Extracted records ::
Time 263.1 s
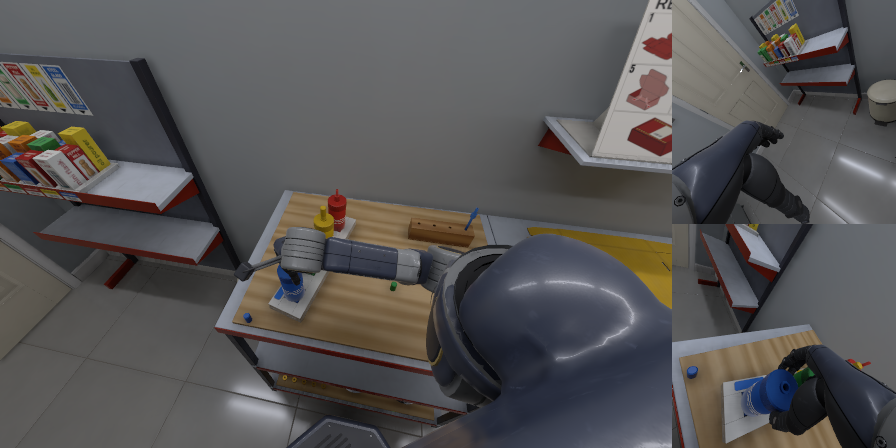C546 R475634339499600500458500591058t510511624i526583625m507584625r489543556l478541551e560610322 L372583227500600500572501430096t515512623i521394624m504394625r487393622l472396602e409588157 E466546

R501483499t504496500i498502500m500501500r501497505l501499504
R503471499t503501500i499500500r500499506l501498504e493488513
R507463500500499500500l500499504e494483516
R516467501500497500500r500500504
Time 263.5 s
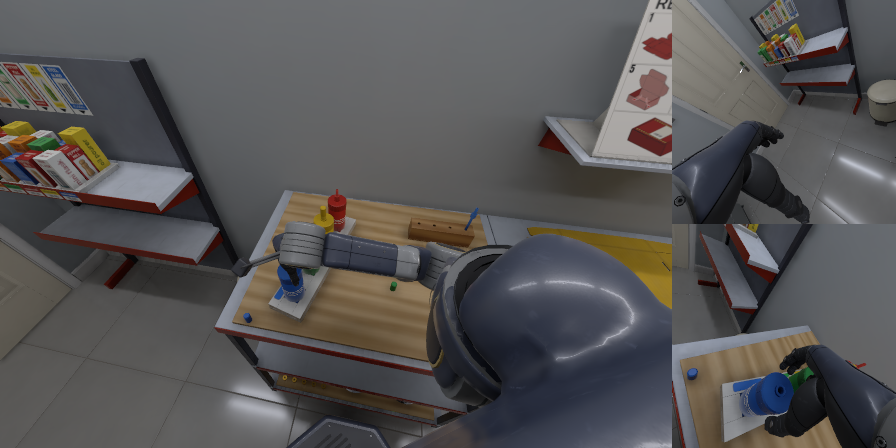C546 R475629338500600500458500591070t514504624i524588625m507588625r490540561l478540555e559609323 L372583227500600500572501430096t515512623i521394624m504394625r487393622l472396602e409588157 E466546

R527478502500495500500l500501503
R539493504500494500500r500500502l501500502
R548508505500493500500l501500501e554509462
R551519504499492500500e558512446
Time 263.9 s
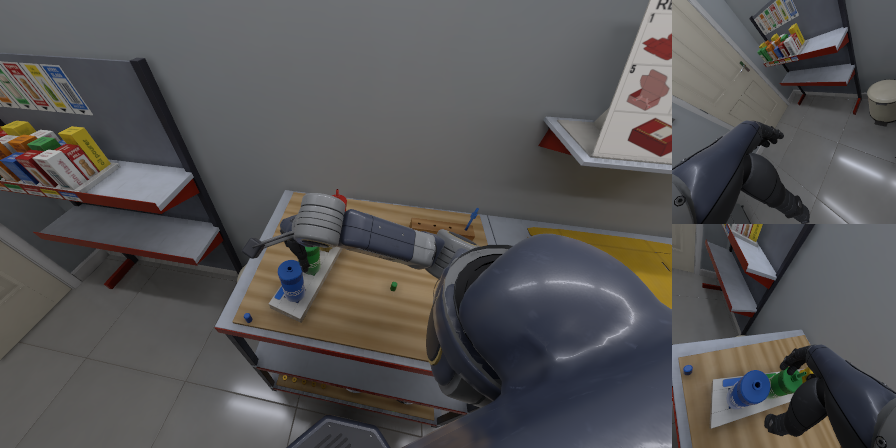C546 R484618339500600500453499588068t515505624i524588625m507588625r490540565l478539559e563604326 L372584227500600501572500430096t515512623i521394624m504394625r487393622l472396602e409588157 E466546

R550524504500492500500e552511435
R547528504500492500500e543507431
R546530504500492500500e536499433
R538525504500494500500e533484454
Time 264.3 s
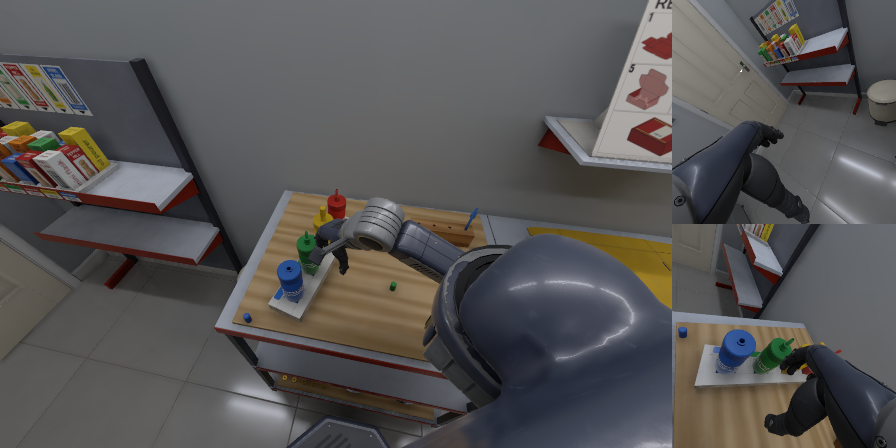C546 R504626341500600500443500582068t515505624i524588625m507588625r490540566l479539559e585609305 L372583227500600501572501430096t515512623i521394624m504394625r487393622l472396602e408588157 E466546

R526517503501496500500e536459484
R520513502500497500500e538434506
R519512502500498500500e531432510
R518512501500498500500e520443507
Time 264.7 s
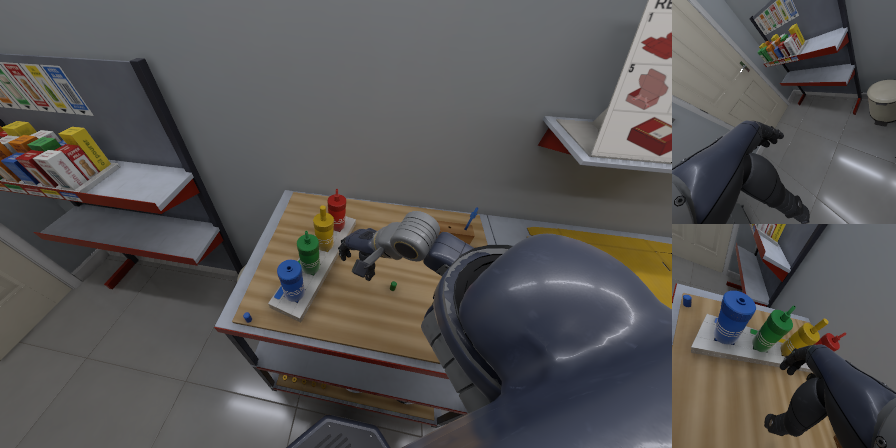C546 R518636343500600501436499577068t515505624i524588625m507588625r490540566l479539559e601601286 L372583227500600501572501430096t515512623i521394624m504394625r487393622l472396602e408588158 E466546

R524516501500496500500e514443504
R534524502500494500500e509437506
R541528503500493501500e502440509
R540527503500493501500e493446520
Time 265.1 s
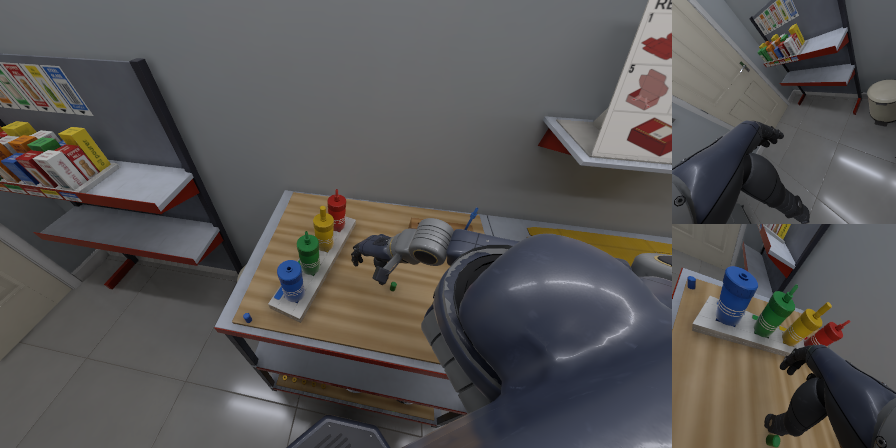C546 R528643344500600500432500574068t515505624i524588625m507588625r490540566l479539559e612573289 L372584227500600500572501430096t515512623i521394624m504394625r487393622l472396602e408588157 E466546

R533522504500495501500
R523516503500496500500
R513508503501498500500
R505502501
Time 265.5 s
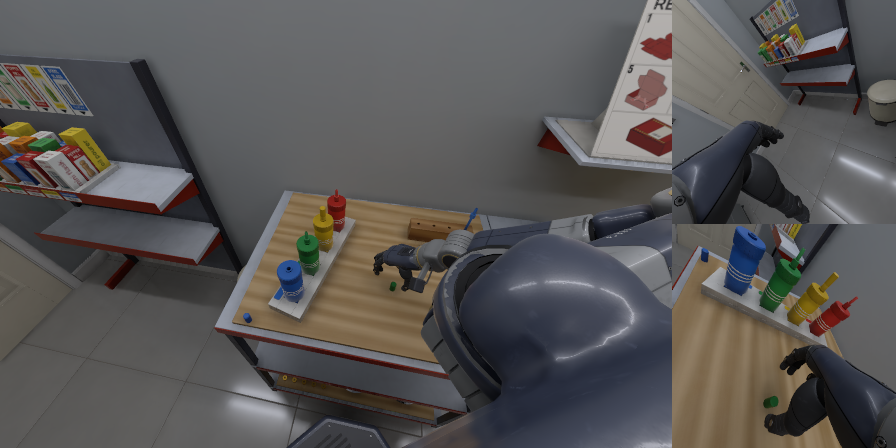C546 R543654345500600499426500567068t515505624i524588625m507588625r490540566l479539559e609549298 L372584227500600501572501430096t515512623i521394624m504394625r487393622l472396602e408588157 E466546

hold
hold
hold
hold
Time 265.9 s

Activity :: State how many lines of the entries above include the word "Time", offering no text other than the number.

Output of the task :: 8